Not in the slightest. These are measures designed to dazzle and bedazzle. The Tories know full well that their press allies are going to be effusive with praise. I can almost see The Sun's front page now, leading with the pension and wage increases superimposed onto a frozen bottle of booze. And this is exactly what any Tory chancellor would do. In an election year, it's the done thing for hitherto tight-pursed, penny-pinching occupants of Number 11 to shower the electorate with a generous helping of goodies. And the more mean spirited they usually are, the greater their largesse is talked up. Indeed, the fact the NI decrease is coming in imminently instead of waiting for the start of the new financial year suggests that election is coming sooner rather than later.

But this is smoke and mirrors stuff, and does not depart from Rishi Sunak's political strategy to manage expectations by dampening down belief in the capacity of the state to do anything. In Hunt's statement, this intent manifests in two ways. With £27bn more than expected to play with, rather than plugging gaps in eroding public services the Tories elected to give it away. The second is his announcement that state spending should never exceed economic growth, virtually guaranteeing even more cuts if the economy heads south. And his expectation that the public sector should strive to be more productive, with bureaucracy - that old Tory favourite - singled out as the barrier to efficiency. Never mind they're dropping to bits because the Tories have starved them of funds for nearly 14 years.

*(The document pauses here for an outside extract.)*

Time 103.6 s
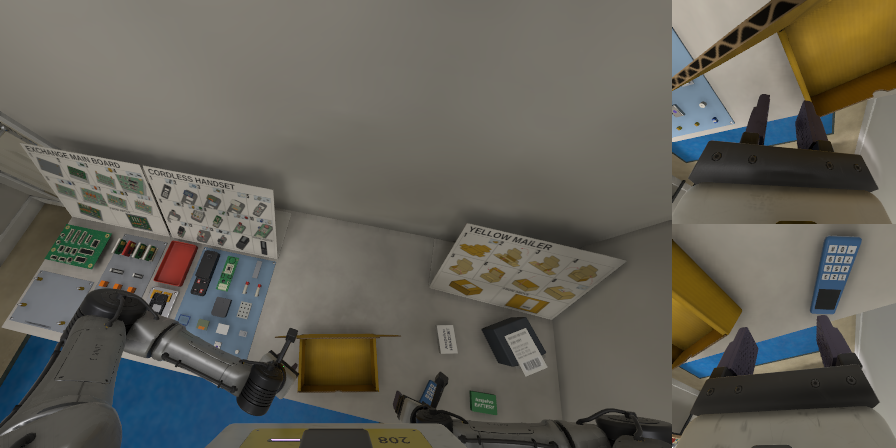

And consider who benefits from thse measures. Increasing benefits after holding them down so long still leaves this country the meanest in Western Europe where supporting the poorest are concerned. The big increase in the minimum wage is not before time, but only partially addresses the real terms erosion of wages that has characterised the sunset years of this Tory government. The state pension reaffirms their fidelity to the triple lock, hoping a generous bung to the pensioner base will turn them out at the next election and deliver them from a deserved drubbing. And that National Insurance cut? This applies to the 27 million workers who pay 12% on their salaries between £12,571 and £50,270. Higher paid employees pay two per cent on monies over the £50k mark. What that means is the higher the salary, the bigger the cut. Someone on an average salary will keep £450/year, but those at the top and beyond can look forward to pocketing a £750 saving. A subsidy for the wealthiest paid for by crumbling public services. Still, that's nothing compared to the billions handed to business. They will permanently enjoy a tax cut of 25p for every pound they invest in their firms.

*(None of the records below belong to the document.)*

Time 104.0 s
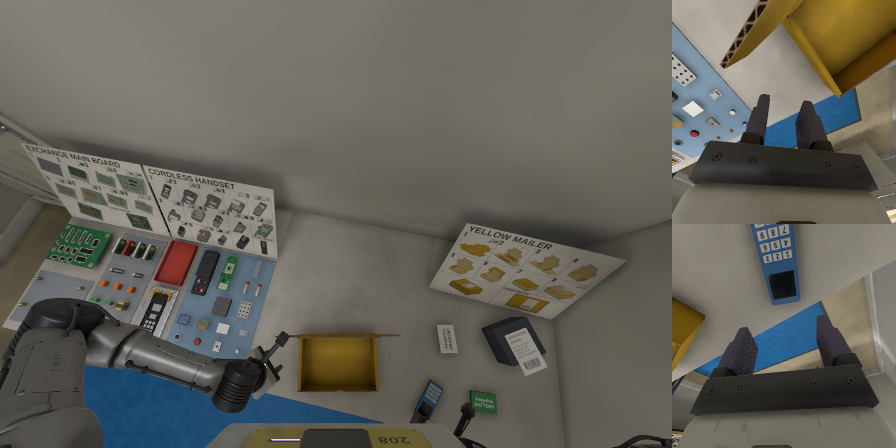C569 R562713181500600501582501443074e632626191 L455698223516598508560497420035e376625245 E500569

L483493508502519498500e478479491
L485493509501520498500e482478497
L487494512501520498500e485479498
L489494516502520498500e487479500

The "good news" around benefits is tempered by a renewed assault on disabled people. As trailed last month, the Tories have now decided the flexible working that usually irks them offers a new excuse to tighten the screws. Their so-called back to work plan comes with more conditionalities, a more brutalising range of sanctions, and a new campaign of demonisation. As Hunt puts it, "Anyone choosing to coast on the hard work of taxpayers will lose their benefits." Red meat, they hope, for the crueller sections of the Tory base who might be Reform UK-curious.

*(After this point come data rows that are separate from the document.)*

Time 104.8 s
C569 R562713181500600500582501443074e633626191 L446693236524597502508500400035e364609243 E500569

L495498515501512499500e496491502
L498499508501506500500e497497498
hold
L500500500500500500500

In all, this is a short term budget designed to get the Tories over the electoral finishing line. There's nothing to address the anaemic growth forecast by the OBR. And no, reducing business taxes won't magically cut it. The headline grabbers are designed to bamboozle and hoodwink. But for most people, particularly working age people, they can see how even with higher benefits and/or NI cuts that they're worse off than before the pandemic. The prices have gone up and they keep going up, and the extra money can't stretch far enough. And that's why the Tory fates are sealed. They could have made other choices, but they didn't. Therefore, come the Spring it is their turn to suffer as the British electorate turns out and chooses to bury them. Possibly permanently.